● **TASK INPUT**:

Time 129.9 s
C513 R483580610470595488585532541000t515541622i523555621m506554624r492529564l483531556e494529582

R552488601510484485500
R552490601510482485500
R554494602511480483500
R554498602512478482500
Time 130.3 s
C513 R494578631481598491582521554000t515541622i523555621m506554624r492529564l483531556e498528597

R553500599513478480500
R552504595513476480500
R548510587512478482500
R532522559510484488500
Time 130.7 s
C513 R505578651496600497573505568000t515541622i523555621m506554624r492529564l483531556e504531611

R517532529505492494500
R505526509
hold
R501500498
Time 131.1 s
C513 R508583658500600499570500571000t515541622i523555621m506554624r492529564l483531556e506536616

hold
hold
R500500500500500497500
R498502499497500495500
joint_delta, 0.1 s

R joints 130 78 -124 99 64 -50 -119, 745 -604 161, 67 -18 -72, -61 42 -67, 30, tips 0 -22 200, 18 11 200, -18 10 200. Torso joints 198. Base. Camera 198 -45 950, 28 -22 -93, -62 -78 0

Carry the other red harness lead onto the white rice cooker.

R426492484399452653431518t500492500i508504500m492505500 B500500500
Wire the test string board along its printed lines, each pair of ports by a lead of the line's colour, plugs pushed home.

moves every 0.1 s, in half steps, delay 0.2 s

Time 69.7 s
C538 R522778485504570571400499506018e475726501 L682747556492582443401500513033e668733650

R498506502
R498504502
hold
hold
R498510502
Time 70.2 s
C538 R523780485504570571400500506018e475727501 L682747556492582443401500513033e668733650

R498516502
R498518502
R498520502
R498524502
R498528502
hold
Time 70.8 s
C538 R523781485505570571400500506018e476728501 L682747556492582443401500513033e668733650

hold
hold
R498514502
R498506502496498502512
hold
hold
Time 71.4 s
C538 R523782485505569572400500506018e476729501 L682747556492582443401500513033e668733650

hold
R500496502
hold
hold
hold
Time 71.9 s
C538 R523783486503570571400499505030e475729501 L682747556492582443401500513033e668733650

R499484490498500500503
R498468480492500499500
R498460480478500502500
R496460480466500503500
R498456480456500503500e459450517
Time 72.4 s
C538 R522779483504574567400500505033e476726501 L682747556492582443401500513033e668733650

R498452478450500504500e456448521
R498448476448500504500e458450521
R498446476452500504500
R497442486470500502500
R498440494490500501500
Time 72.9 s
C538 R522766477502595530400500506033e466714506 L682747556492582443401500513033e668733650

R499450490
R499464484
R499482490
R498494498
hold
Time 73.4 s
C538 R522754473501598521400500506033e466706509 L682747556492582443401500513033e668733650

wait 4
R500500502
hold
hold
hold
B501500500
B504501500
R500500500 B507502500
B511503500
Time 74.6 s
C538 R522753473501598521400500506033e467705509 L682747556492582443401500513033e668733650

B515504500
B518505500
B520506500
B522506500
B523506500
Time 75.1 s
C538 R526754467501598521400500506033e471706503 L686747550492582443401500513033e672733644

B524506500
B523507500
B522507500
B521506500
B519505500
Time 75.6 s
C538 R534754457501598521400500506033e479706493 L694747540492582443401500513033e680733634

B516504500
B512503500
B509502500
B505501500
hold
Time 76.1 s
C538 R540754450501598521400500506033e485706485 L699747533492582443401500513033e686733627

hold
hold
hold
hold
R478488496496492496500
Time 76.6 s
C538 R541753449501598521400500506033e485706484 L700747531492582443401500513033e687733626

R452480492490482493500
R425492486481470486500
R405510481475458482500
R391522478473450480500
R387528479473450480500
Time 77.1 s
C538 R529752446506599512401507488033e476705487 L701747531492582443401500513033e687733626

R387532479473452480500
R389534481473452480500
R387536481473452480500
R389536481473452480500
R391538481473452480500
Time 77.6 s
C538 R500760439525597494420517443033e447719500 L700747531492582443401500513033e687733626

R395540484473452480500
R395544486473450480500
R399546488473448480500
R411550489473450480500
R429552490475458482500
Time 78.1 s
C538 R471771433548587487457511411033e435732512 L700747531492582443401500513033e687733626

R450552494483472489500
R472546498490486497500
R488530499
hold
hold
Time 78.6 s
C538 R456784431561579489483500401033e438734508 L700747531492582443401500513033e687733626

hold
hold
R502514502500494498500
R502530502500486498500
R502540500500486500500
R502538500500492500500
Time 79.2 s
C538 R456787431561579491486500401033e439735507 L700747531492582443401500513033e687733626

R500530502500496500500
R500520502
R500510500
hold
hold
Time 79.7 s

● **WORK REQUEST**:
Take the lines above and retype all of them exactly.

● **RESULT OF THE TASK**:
Time 129.9 s
C513 R483580610470595488585532541000t515541622i523555621m506554624r492529564l483531556e494529582

R552488601510484485500
R552490601510482485500
R554494602511480483500
R554498602512478482500
Time 130.3 s
C513 R494578631481598491582521554000t515541622i523555621m506554624r492529564l483531556e498528597

R553500599513478480500
R552504595513476480500
R548510587512478482500
R532522559510484488500
Time 130.7 s
C513 R505578651496600497573505568000t515541622i523555621m506554624r492529564l483531556e504531611

R517532529505492494500
R505526509
hold
R501500498
Time 131.1 s
C513 R508583658500600499570500571000t515541622i523555621m506554624r492529564l483531556e506536616

hold
hold
R500500500500500497500
R498502499497500495500
joint_delta, 0.1 s

R joints 130 78 -124 99 64 -50 -119, 745 -604 161, 67 -18 -72, -61 42 -67, 30, tips 0 -22 200, 18 11 200, -18 10 200. Torso joints 198. Base. Camera 198 -45 950, 28 -22 -93, -62 -78 0

Carry the other red harness lead onto the white rice cooker.

R426492484399452653431518t500492500i508504500m492505500 B500500500
Wire the test string board along its printed lines, each pair of ports by a lead of the line's colour, plugs pushed home.

moves every 0.1 s, in half steps, delay 0.2 s

Time 69.7 s
C538 R522778485504570571400499506018e475726501 L682747556492582443401500513033e668733650

R498506502
R498504502
hold
hold
R498510502
Time 70.2 s
C538 R523780485504570571400500506018e475727501 L682747556492582443401500513033e668733650

R498516502
R498518502
R498520502
R498524502
R498528502
hold
Time 70.8 s
C538 R523781485505570571400500506018e476728501 L682747556492582443401500513033e668733650

hold
hold
R498514502
R498506502496498502512
hold
hold
Time 71.4 s
C538 R523782485505569572400500506018e476729501 L682747556492582443401500513033e668733650

hold
R500496502
hold
hold
hold
Time 71.9 s
C538 R523783486503570571400499505030e475729501 L682747556492582443401500513033e668733650

R499484490498500500503
R498468480492500499500
R498460480478500502500
R496460480466500503500
R498456480456500503500e459450517
Time 72.4 s
C538 R522779483504574567400500505033e476726501 L682747556492582443401500513033e668733650

R498452478450500504500e456448521
R498448476448500504500e458450521
R498446476452500504500
R497442486470500502500
R498440494490500501500
Time 72.9 s
C538 R522766477502595530400500506033e466714506 L682747556492582443401500513033e668733650

R499450490
R499464484
R499482490
R498494498
hold
Time 73.4 s
C538 R522754473501598521400500506033e466706509 L682747556492582443401500513033e668733650

wait 4
R500500502
hold
hold
hold
B501500500
B504501500
R500500500 B507502500
B511503500
Time 74.6 s
C538 R522753473501598521400500506033e467705509 L682747556492582443401500513033e668733650

B515504500
B518505500
B520506500
B522506500
B523506500
Time 75.1 s
C538 R526754467501598521400500506033e471706503 L686747550492582443401500513033e672733644

B524506500
B523507500
B522507500
B521506500
B519505500
Time 75.6 s
C538 R534754457501598521400500506033e479706493 L694747540492582443401500513033e680733634

B516504500
B512503500
B509502500
B505501500
hold
Time 76.1 s
C538 R540754450501598521400500506033e485706485 L699747533492582443401500513033e686733627

hold
hold
hold
hold
R478488496496492496500
Time 76.6 s
C538 R541753449501598521400500506033e485706484 L700747531492582443401500513033e687733626

R452480492490482493500
R425492486481470486500
R405510481475458482500
R391522478473450480500
R387528479473450480500
Time 77.1 s
C538 R529752446506599512401507488033e476705487 L701747531492582443401500513033e687733626

R387532479473452480500
R389534481473452480500
R387536481473452480500
R389536481473452480500
R391538481473452480500
Time 77.6 s
C538 R500760439525597494420517443033e447719500 L700747531492582443401500513033e687733626

R395540484473452480500
R395544486473450480500
R399546488473448480500
R411550489473450480500
R429552490475458482500
Time 78.1 s
C538 R471771433548587487457511411033e435732512 L700747531492582443401500513033e687733626

R450552494483472489500
R472546498490486497500
R488530499
hold
hold
Time 78.6 s
C538 R456784431561579489483500401033e438734508 L700747531492582443401500513033e687733626

hold
hold
R502514502500494498500
R502530502500486498500
R502540500500486500500
R502538500500492500500
Time 79.2 s
C538 R456787431561579491486500401033e439735507 L700747531492582443401500513033e687733626

R500530502500496500500
R500520502
R500510500
hold
hold
Time 79.7 s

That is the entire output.